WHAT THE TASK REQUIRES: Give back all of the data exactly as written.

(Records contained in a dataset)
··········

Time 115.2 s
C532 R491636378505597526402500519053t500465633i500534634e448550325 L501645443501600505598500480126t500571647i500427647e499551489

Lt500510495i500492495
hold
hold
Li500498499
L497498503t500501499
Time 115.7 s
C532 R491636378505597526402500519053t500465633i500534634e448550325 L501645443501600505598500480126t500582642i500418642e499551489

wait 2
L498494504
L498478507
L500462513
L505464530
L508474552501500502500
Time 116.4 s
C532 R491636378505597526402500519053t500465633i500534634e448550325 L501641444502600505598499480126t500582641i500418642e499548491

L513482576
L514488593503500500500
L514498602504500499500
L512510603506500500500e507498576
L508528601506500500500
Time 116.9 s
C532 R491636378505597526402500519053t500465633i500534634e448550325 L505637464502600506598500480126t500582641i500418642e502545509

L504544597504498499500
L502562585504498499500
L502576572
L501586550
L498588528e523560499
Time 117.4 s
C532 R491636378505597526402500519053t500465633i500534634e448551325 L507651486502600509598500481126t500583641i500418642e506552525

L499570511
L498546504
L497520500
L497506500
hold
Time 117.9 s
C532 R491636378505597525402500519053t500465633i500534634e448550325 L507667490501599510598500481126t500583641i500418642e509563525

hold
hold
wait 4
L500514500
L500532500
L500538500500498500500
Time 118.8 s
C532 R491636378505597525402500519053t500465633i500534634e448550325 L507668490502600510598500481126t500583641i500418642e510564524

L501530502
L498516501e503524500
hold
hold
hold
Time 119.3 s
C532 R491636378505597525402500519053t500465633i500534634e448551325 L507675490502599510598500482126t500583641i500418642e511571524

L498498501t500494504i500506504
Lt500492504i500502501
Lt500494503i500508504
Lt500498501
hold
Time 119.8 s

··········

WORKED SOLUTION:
Time 115.2 s
C532 R491636378505597526402500519053t500465633i500534634e448550325 L501645443501600505598500480126t500571647i500427647e499551489

Lt500510495i500492495
hold
hold
Li500498499
L497498503t500501499
Time 115.7 s
C532 R491636378505597526402500519053t500465633i500534634e448550325 L501645443501600505598500480126t500582642i500418642e499551489

wait 2
L498494504
L498478507
L500462513
L505464530
L508474552501500502500
Time 116.4 s
C532 R491636378505597526402500519053t500465633i500534634e448550325 L501641444502600505598499480126t500582641i500418642e499548491

L513482576
L514488593503500500500
L514498602504500499500
L512510603506500500500e507498576
L508528601506500500500
Time 116.9 s
C532 R491636378505597526402500519053t500465633i500534634e448550325 L505637464502600506598500480126t500582641i500418642e502545509

L504544597504498499500
L502562585504498499500
L502576572
L501586550
L498588528e523560499
Time 117.4 s
C532 R491636378505597526402500519053t500465633i500534634e448551325 L507651486502600509598500481126t500583641i500418642e506552525

L499570511
L498546504
L497520500
L497506500
hold
Time 117.9 s
C532 R491636378505597525402500519053t500465633i500534634e448550325 L507667490501599510598500481126t500583641i500418642e509563525

hold
hold
wait 4
L500514500
L500532500
L500538500500498500500
Time 118.8 s
C532 R491636378505597525402500519053t500465633i500534634e448550325 L507668490502600510598500481126t500583641i500418642e510564524

L501530502
L498516501e503524500
hold
hold
hold
Time 119.3 s
C532 R491636378505597525402500519053t500465633i500534634e448551325 L507675490502599510598500482126t500583641i500418642e511571524

L498498501t500494504i500506504
Lt500492504i500502501
Lt500494503i500508504
Lt500498501
hold
Time 119.8 s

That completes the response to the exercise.